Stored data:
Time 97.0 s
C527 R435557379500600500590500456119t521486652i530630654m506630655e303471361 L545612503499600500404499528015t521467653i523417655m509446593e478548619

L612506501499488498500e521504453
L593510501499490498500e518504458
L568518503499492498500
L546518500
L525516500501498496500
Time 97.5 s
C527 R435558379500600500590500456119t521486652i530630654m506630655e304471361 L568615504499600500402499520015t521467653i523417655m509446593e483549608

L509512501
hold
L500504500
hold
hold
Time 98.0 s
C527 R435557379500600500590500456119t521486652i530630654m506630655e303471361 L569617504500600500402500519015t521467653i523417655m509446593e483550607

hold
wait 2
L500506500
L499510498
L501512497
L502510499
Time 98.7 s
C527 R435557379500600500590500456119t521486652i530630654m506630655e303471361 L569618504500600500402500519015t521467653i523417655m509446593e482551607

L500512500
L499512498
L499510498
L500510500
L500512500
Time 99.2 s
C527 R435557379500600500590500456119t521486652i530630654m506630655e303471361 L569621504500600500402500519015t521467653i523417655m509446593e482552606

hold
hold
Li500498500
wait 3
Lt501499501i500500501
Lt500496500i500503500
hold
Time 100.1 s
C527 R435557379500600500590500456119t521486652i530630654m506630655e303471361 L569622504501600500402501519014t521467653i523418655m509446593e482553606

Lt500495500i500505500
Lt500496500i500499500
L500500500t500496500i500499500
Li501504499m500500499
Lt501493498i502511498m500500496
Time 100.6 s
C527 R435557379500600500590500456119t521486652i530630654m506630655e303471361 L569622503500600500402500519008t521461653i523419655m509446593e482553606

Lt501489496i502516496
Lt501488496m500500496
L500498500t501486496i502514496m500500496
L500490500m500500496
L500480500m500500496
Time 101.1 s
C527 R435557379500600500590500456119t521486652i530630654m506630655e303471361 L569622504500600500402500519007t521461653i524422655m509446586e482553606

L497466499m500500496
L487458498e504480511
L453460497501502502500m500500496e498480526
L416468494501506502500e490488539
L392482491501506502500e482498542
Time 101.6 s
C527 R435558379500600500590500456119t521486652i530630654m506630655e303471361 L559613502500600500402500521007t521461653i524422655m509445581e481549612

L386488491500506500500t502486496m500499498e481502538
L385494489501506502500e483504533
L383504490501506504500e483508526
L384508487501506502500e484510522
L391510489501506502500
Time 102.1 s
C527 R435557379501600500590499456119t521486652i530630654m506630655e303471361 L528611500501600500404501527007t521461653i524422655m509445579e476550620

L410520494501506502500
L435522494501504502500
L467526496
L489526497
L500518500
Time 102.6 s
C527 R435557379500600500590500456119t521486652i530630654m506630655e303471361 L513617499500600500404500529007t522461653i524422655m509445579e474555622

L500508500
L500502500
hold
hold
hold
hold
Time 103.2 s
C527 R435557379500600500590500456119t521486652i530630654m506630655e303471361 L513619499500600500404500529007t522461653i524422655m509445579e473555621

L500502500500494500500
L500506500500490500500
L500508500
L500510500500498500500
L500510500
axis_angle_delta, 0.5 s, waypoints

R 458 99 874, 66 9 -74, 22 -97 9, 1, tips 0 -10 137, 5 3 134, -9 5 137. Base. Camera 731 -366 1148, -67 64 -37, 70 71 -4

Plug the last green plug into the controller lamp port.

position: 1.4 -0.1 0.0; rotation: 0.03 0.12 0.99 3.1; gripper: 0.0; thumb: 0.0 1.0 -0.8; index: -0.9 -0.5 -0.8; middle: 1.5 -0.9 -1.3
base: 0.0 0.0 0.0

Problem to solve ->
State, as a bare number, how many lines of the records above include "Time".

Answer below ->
12